You’ll start marveling at the world you’ve always thought you knew. Even in the mundanity of your own neighborhood, another patch in the endless quilt of suburban sprawl. You’ll spot lichen flowering on a stick and marvel at how delicate and beautiful it is. Which makes you want to learn more about what lichen is, exactly. Where you’ll learn that it’s actually the result of two symbiotic organisms: a fungus and algae existing because of each other. The alga photosynthesizes food, providing nutrients for the lichen, the lichen offers a safe place for alga to be – protecting it from ultraviolet rays.
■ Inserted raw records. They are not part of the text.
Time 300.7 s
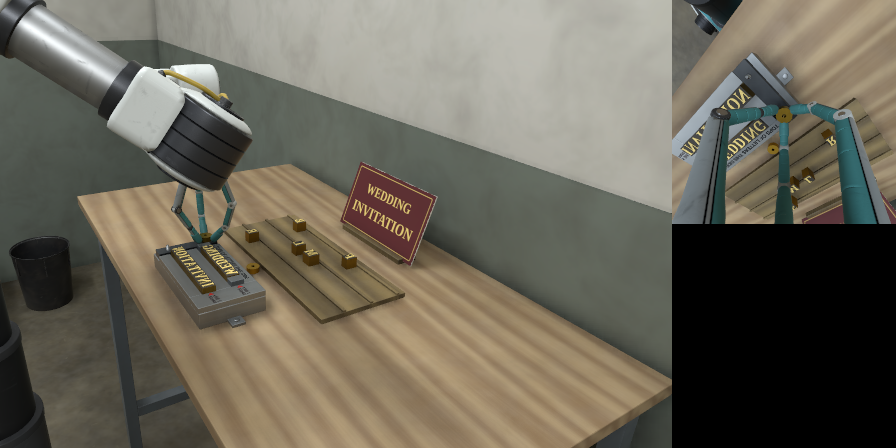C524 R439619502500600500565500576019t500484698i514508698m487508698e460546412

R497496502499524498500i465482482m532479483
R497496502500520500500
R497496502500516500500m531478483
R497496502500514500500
You’ll look down, where your eyes will open to spring bursting around you – the emerald moss and the rain sparkling on greening grasses soaking in the sun and thaw.


And you’ll look up to watch the birds.

As I headed home from my walk, I saw a flock of geese flying over head. An undulating “V” in the sky. I thought about how lucky it must be for the geese at the ends of the two legs of the “V”. Long distance flying must be so easy when you’re catching the draft from all the others up ahead. How tiring it must be for the ones at the front. Carrying the load of air resistance over miles and miles. 
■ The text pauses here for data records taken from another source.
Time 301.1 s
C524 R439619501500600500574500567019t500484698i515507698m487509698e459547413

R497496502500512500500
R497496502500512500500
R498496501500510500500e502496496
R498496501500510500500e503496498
The sky was a downy gray, and their movement felt like a dance just for me, so I stopped to watch them. I observed the geese periodically shifting positions. Sometimes the “V” became an “A”. It occurred to me that maybe the goose at the front wasn’t always the goose at the front. That the constant switching toward the front of the flock was to give the leaders a break.
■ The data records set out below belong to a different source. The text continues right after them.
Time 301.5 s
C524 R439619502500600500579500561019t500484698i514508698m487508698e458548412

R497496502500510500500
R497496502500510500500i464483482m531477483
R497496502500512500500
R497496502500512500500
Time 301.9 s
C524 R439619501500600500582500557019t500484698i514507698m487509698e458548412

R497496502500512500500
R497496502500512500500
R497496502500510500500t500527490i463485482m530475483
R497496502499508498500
When I got home, I did some Googling – and found this from the L.A. Times: Birds Flying in a V Take Turns in the Top Spot, Study Finds. Researches tracked flocks of Northern bald ibises and found that when flying long distances, there was no one bird that took the front spot for long periods of time; instead, they’d spend seconds or a minute in that position, before rotating with neighbors.


“All the birds contribute almost equally to the investment in leading the flock,” biologist Bernhard Voelkl said.


Watching the birds made me think about how dependent we are on each other. Like lichens. Like our dependence on this microscopic ocean creatures for breath. 


And how we’re stronger when we work together. And how it’s too wearying for any one of us to lead the flock for long periods of time. We each have to take our turn, then we each have to move aside for the next leader. 


As tumultuous as life feels in our country, in our world right now, it’s hard not to feel as if we have to race to the front of the flock to take a stand – to be the tip of the spear of progress and change. I don’t know about you, but I’m not so sure I have a clear picture about what I’d do up there in the front. Not yet anyway. But I think I’ll know when it’s my turn to take the lead. And in the meantime, the birds in the middle are no less critical. They provide draft for those behind them. And those birds help the ones behind them. We all carry each other that way. 


What does any of this have to do with the other thing? What does lying awake at night have to do with phytoplankton? What does phytoplankton have to do with relativity? What does lichen have to do with bird formations? Maybe nothing more than a jumbled compilation of the things that catch my attention in a day. You know how I love attempting to weave discordant things together into neat little packages. Hoping to find harmony where maybe there is none to be found. 


Maybe the only common thread is me and the next shiny thing.  


But maybe not. 


Maybe it’s that we’re better together. We’re better as a species when we collaborate. Maybe it’s that we really need each other to survive. And not only each other, but the other living things that surround us – even the tiniest organisms. The planet is this living, breathing thing that shapes us as we shape it. Symbiosis is beautiful. And we needn’t feel so small and powerless in this vast universe. We all play a role. Even when we don’t know what it is.


Maybe the thread is just to be curious. To observe the world around you. To be open to the lessons it’s trying to teach you. Our daily existence as the classroom for the very meaning of who we are and why we are here.


Those answers that are so complex they require a lifetime to digest. The ones that you get when you come back to your breath. 

The answers to the things that keep you awake at night.